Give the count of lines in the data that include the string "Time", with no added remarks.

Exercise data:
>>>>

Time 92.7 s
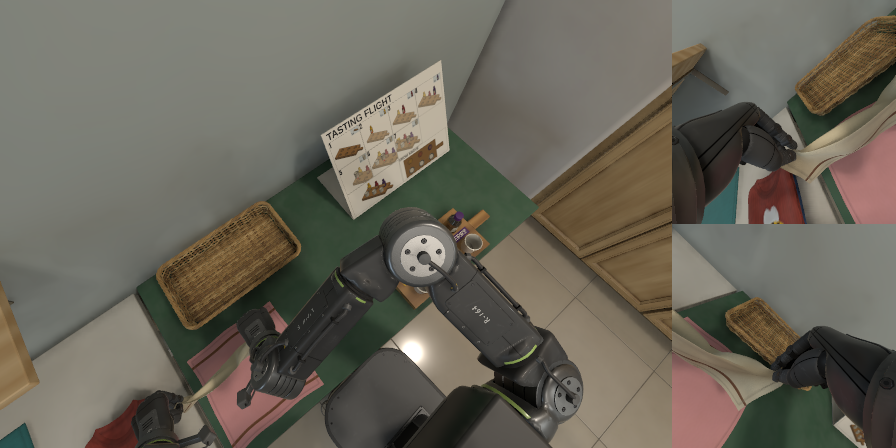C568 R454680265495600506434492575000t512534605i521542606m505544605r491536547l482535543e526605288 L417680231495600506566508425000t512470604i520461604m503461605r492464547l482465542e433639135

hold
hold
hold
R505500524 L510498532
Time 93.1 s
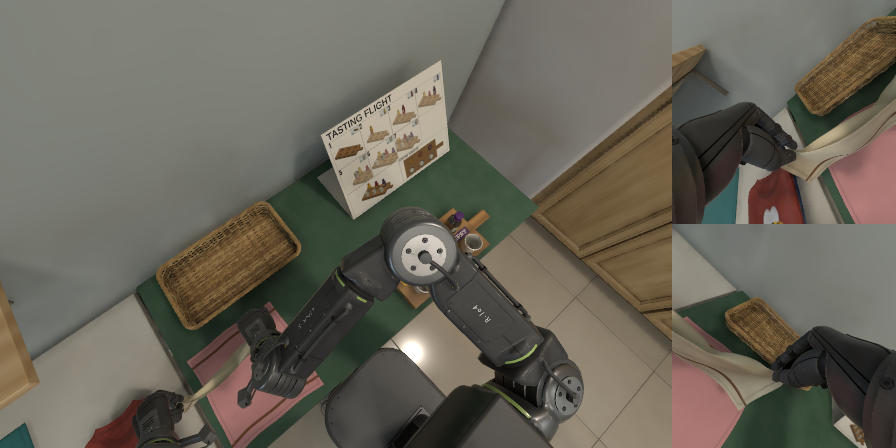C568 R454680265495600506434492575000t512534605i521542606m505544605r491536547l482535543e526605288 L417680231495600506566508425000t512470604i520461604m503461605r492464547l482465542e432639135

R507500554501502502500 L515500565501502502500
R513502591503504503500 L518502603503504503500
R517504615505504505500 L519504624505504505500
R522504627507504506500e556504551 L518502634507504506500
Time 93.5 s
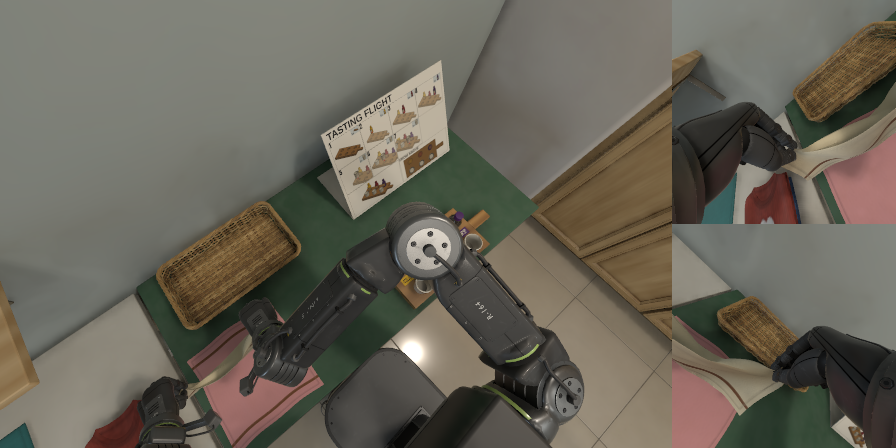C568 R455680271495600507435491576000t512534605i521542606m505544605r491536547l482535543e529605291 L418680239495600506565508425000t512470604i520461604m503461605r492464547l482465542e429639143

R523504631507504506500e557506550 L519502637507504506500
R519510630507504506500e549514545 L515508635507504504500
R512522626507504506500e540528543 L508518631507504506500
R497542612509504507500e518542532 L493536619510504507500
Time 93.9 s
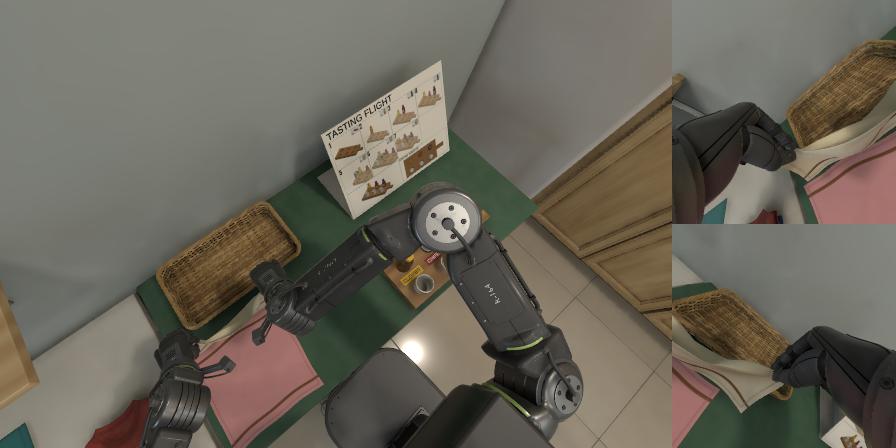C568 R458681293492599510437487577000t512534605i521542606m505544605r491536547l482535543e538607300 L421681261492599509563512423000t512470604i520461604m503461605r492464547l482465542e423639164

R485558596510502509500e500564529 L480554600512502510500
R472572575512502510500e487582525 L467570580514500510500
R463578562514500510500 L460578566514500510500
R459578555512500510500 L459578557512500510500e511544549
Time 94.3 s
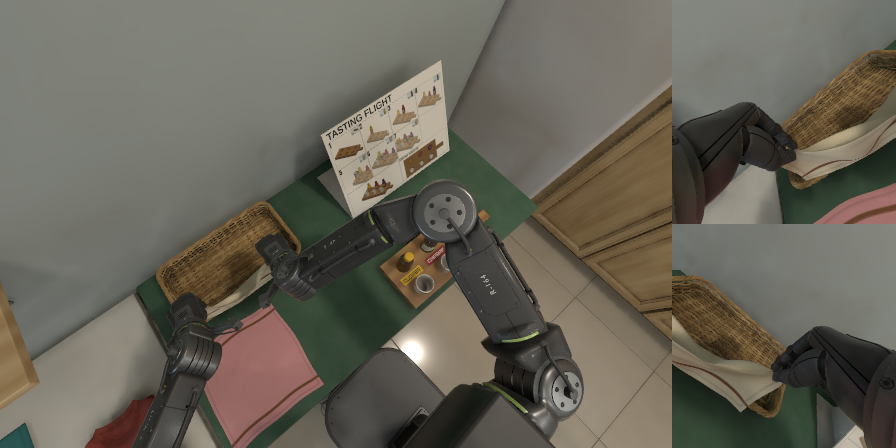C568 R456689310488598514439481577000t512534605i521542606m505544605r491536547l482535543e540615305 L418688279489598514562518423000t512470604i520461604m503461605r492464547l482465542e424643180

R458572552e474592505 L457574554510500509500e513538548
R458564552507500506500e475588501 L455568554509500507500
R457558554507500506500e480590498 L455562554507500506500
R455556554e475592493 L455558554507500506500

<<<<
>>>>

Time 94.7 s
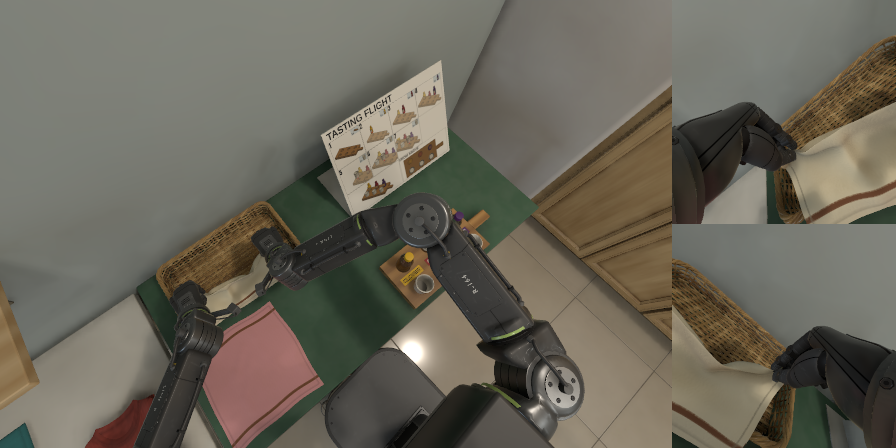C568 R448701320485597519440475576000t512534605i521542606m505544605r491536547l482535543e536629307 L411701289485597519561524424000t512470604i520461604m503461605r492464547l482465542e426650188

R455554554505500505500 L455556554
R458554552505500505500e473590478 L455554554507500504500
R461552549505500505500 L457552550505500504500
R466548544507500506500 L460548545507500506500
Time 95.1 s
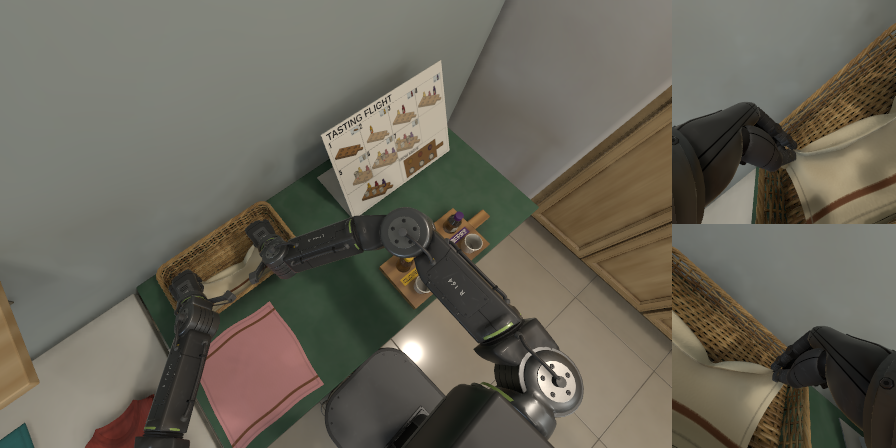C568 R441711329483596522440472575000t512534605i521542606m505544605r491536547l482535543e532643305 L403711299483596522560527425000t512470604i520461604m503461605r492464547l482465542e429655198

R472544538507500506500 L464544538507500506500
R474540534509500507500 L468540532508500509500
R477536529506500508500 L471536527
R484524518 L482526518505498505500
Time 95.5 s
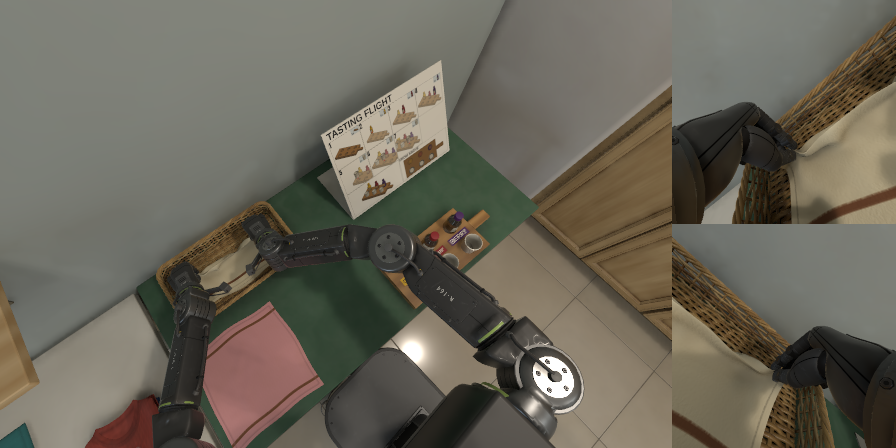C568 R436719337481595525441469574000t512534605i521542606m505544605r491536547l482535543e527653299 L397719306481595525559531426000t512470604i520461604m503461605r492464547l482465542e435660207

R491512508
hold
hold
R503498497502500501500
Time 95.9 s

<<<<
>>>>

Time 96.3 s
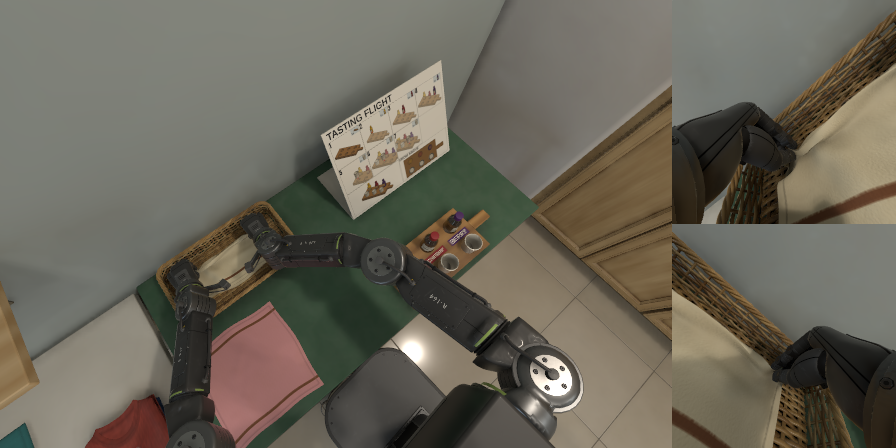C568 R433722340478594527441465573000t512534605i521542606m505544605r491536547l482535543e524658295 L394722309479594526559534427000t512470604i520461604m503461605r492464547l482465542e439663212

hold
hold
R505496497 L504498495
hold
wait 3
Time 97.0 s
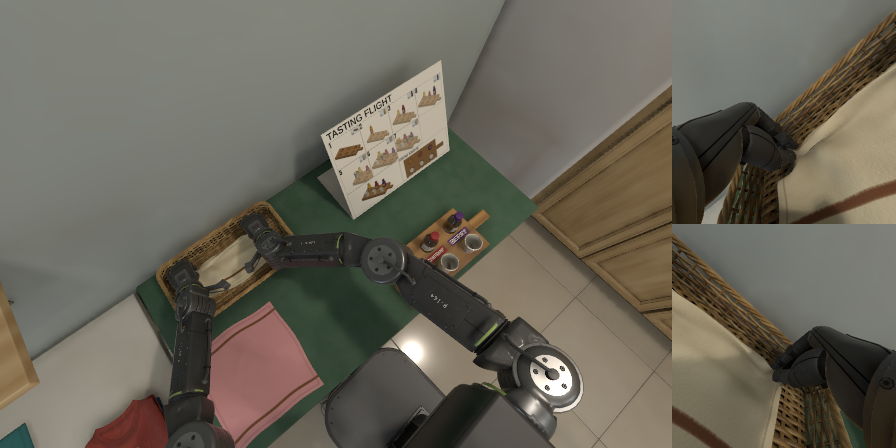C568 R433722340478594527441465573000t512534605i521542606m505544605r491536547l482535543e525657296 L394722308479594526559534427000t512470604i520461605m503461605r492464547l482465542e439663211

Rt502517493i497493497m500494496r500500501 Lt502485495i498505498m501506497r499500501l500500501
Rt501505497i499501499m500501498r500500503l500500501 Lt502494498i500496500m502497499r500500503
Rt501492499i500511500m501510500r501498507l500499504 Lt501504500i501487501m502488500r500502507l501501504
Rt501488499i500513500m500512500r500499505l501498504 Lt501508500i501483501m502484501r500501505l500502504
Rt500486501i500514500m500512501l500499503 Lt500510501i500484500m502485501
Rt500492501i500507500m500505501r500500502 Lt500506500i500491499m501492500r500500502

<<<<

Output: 11